别的不说,林维康的字还是很有几分火候的,文书词藻秀美,语句清丽,顾昭拿起来看的时候,还真是很有几分诧异。
原来,林维康也不是一无是处啊。
“快点签名画押!”林维康见顾昭拿着自己写好的绝亲文书看来看去,不由皱着眉催促起来,“别浪费时间!”
这种政变动乱可是万分紧急,不能拖延,万一要是被秦家的那些忠犬抓住机会翻了身,那可就是后悔莫及了。

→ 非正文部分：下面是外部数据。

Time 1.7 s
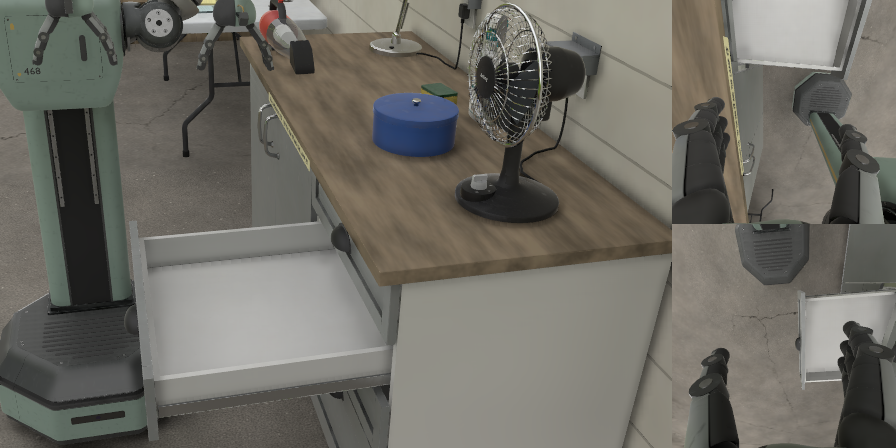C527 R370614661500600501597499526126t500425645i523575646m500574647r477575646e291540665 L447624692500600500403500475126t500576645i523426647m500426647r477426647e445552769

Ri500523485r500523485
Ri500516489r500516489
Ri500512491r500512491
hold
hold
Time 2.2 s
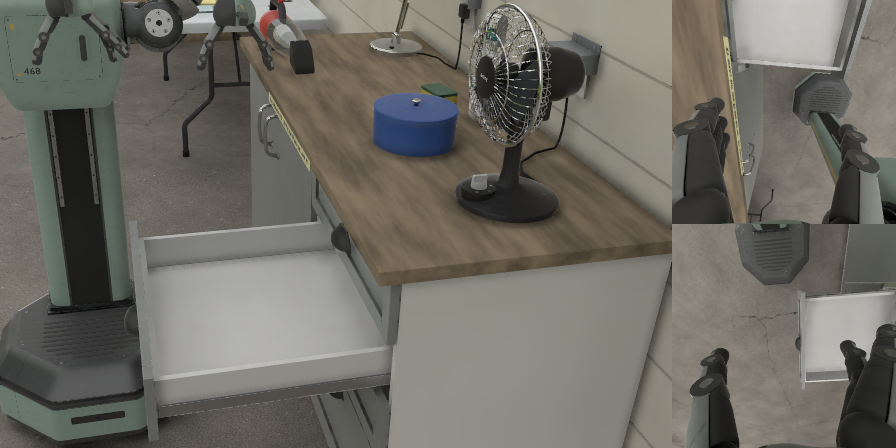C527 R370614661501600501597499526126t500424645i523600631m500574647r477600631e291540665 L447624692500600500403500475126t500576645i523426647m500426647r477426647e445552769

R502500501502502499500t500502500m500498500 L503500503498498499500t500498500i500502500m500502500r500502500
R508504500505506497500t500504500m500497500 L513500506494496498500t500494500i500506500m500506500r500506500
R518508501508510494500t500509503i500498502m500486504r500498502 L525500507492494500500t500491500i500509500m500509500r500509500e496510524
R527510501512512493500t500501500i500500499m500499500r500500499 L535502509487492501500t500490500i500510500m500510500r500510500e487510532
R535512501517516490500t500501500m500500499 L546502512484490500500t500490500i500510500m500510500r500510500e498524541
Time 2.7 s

顾昭看了他一眼,将文书铺在守正帝的御案上,刚刚提起毛笔,就听见秦佑臻迟疑着开了
口:“顾昭,我劝你,还是三思而后行。”
顾昭惊讶地回头看他。
秦佑臻刚才被蔡赫打击了之后,十分颓废,并且好像也认清了形势,一直都在沉默。
哪怕看着林维康和顾昭父女在御帐中上演这一幕完全不合时宜的伦理大戏,他都从头到尾没有作声。
现在竟然出声劝阻顾昭?
顾昭问:“太子殿下此言何意?”
秦佑臻看了顾昭一眼,又看了看站在高处一副看戏状态的何筝,偷偷给顾昭使了个眼色:“母子父女,乃是人伦大道,就算是父母有何不是,做子女的也该苦劝哀求,岂能因为父母想要断绝关系,就真的签下文书,与父母恩断义绝?”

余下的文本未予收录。